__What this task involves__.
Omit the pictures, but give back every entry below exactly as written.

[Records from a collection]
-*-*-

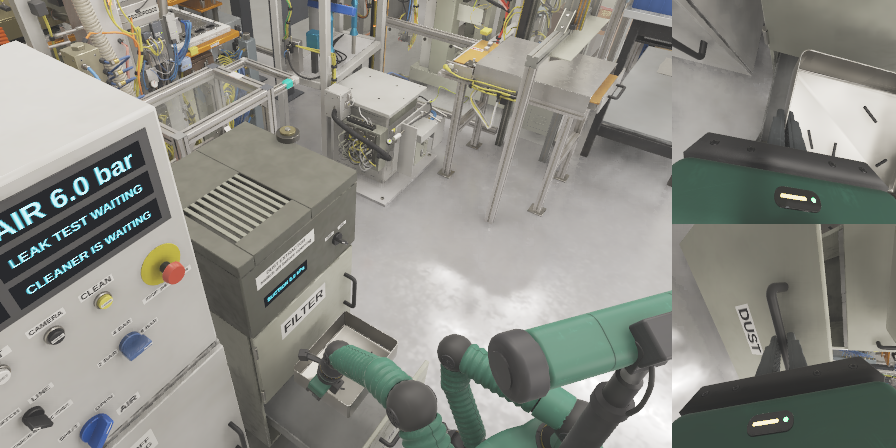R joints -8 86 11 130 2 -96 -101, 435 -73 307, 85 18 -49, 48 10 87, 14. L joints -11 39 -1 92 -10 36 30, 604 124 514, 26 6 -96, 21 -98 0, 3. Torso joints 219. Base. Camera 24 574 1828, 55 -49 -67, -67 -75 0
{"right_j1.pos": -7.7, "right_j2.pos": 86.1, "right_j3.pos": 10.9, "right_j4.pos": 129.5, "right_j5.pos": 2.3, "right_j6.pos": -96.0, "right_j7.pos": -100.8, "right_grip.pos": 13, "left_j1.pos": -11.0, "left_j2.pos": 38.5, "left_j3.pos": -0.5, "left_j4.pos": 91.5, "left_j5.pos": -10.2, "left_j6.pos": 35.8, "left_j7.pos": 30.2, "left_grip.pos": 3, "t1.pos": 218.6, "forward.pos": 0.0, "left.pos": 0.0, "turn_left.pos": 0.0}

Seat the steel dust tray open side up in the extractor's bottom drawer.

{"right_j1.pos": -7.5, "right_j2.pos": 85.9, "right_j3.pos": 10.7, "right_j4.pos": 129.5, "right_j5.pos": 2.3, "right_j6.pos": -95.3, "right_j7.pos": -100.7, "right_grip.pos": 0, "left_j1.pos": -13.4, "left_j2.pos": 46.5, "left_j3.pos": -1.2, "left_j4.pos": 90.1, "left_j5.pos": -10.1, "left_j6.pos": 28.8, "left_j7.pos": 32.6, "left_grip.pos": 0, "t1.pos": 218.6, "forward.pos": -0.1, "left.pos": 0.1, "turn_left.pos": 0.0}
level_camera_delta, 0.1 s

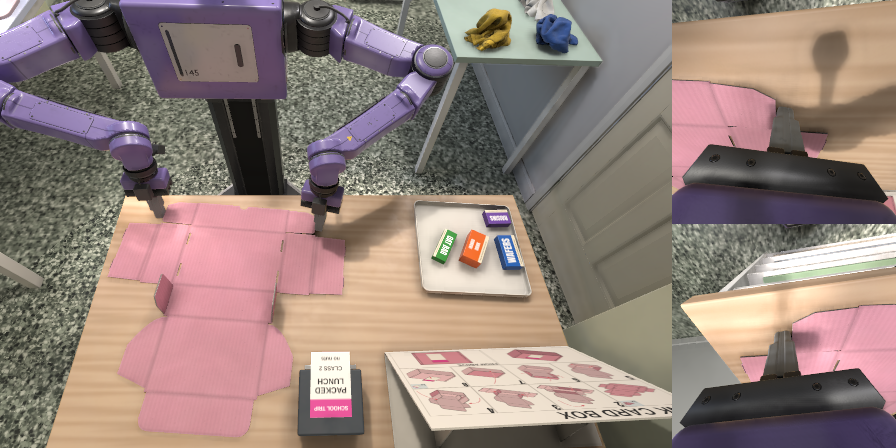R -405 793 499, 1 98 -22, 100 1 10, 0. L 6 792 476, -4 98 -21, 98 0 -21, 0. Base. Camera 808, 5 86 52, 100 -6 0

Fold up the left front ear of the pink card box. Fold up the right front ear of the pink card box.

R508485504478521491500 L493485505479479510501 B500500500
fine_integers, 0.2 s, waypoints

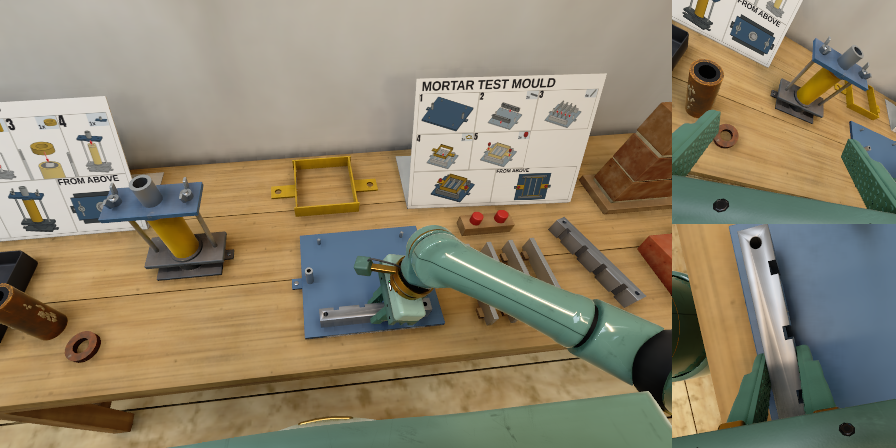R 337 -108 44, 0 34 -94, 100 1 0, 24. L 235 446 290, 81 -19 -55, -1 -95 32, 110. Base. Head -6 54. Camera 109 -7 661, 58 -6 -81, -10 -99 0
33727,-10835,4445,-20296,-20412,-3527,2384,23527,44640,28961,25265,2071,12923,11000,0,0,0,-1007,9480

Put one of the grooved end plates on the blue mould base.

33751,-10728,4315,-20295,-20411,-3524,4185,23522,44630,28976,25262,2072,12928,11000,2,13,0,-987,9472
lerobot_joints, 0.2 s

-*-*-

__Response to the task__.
R joints -8 86 11 130 2 -96 -101, 435 -73 307, 85 18 -49, 48 10 87, 14. L joints -11 39 -1 92 -10 36 30, 604 124 514, 26 6 -96, 21 -98 0, 3. Torso joints 219. Base. Camera 24 574 1828, 55 -49 -67, -67 -75 0
{"right_j1.pos": -7.7, "right_j2.pos": 86.1, "right_j3.pos": 10.9, "right_j4.pos": 129.5, "right_j5.pos": 2.3, "right_j6.pos": -96.0, "right_j7.pos": -100.8, "right_grip.pos": 13, "left_j1.pos": -11.0, "left_j2.pos": 38.5, "left_j3.pos": -0.5, "left_j4.pos": 91.5, "left_j5.pos": -10.2, "left_j6.pos": 35.8, "left_j7.pos": 30.2, "left_grip.pos": 3, "t1.pos": 218.6, "forward.pos": 0.0, "left.pos": 0.0, "turn_left.pos": 0.0}

Seat the steel dust tray open side up in the extractor's bottom drawer.

{"right_j1.pos": -7.5, "right_j2.pos": 85.9, "right_j3.pos": 10.7, "right_j4.pos": 129.5, "right_j5.pos": 2.3, "right_j6.pos": -95.3, "right_j7.pos": -100.7, "right_grip.pos": 0, "left_j1.pos": -13.4, "left_j2.pos": 46.5, "left_j3.pos": -1.2, "left_j4.pos": 90.1, "left_j5.pos": -10.1, "left_j6.pos": 28.8, "left_j7.pos": 32.6, "left_grip.pos": 0, "t1.pos": 218.6, "forward.pos": -0.1, "left.pos": 0.1, "turn_left.pos": 0.0}
level_camera_delta, 0.1 s

R -405 793 499, 1 98 -22, 100 1 10, 0. L 6 792 476, -4 98 -21, 98 0 -21, 0. Base. Camera 808, 5 86 52, 100 -6 0

Fold up the left front ear of the pink card box. Fold up the right front ear of the pink card box.

R508485504478521491500 L493485505479479510501 B500500500
fine_integers, 0.2 s, waypoints

R 337 -108 44, 0 34 -94, 100 1 0, 24. L 235 446 290, 81 -19 -55, -1 -95 32, 110. Base. Head -6 54. Camera 109 -7 661, 58 -6 -81, -10 -99 0
33727,-10835,4445,-20296,-20412,-3527,2384,23527,44640,28961,25265,2071,12923,11000,0,0,0,-1007,9480

Put one of the grooved end plates on the blue mould base.

33751,-10728,4315,-20295,-20411,-3524,4185,23522,44630,28976,25262,2072,12928,11000,2,13,0,-987,9472
lerobot_joints, 0.2 s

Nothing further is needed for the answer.